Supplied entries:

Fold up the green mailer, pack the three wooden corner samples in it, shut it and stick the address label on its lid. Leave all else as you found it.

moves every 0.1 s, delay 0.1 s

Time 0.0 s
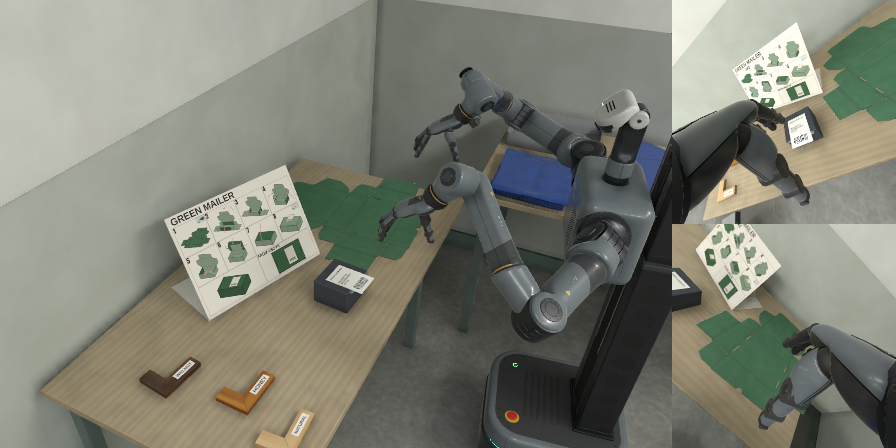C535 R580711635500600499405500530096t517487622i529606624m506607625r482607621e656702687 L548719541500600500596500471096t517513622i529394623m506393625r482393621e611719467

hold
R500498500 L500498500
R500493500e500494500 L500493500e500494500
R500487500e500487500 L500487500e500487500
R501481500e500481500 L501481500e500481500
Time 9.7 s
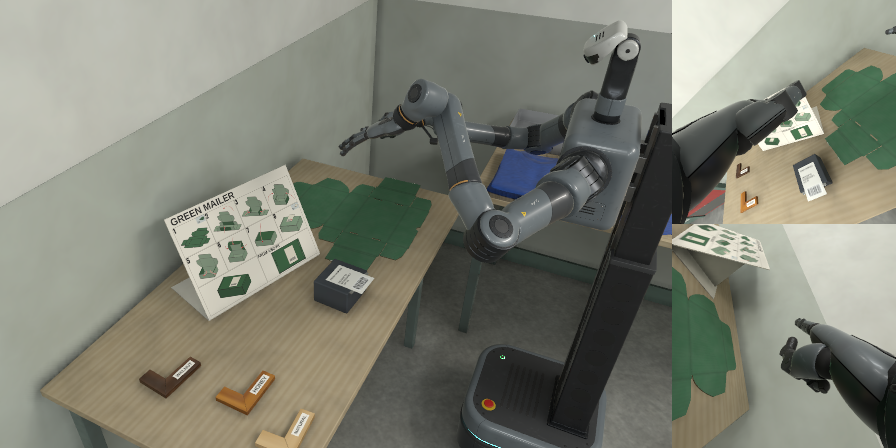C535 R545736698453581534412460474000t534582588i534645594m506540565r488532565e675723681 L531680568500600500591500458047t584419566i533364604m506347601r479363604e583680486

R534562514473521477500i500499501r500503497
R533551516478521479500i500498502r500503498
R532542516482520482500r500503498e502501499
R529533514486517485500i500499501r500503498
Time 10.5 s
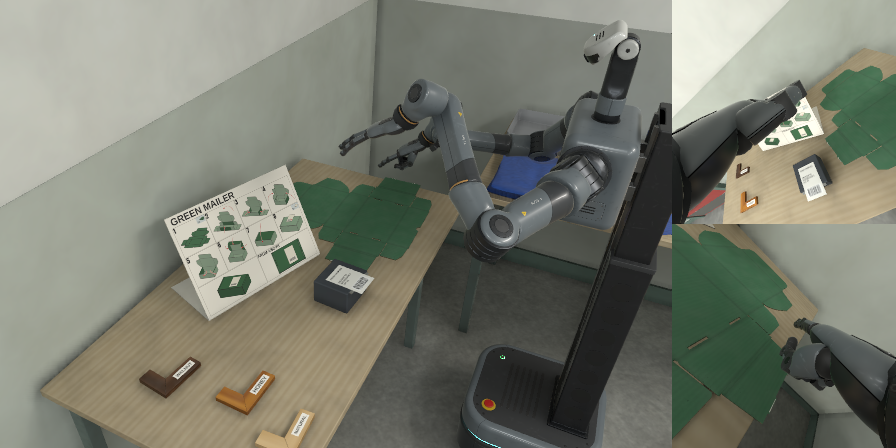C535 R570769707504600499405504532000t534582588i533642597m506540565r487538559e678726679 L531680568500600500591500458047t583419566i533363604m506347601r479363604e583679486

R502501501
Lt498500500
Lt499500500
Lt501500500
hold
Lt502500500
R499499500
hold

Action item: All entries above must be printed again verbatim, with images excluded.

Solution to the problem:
Fold up the green mailer, pack the three wooden corner samples in it, shut it and stick the address label on its lid. Leave all else as you found it.

moves every 0.1 s, delay 0.1 s

Time 0.0 s
C535 R580711635500600499405500530096t517487622i529606624m506607625r482607621e656702687 L548719541500600500596500471096t517513622i529394623m506393625r482393621e611719467

hold
R500498500 L500498500
R500493500e500494500 L500493500e500494500
R500487500e500487500 L500487500e500487500
R501481500e500481500 L501481500e500481500
Time 9.7 s
C535 R545736698453581534412460474000t534582588i534645594m506540565r488532565e675723681 L531680568500600500591500458047t584419566i533364604m506347601r479363604e583680486

R534562514473521477500i500499501r500503497
R533551516478521479500i500498502r500503498
R532542516482520482500r500503498e502501499
R529533514486517485500i500499501r500503498
Time 10.5 s
C535 R570769707504600499405504532000t534582588i533642597m506540565r487538559e678726679 L531680568500600500591500458047t583419566i533363604m506347601r479363604e583679486

R502501501
Lt498500500
Lt499500500
Lt501500500
hold
Lt502500500
R499499500
hold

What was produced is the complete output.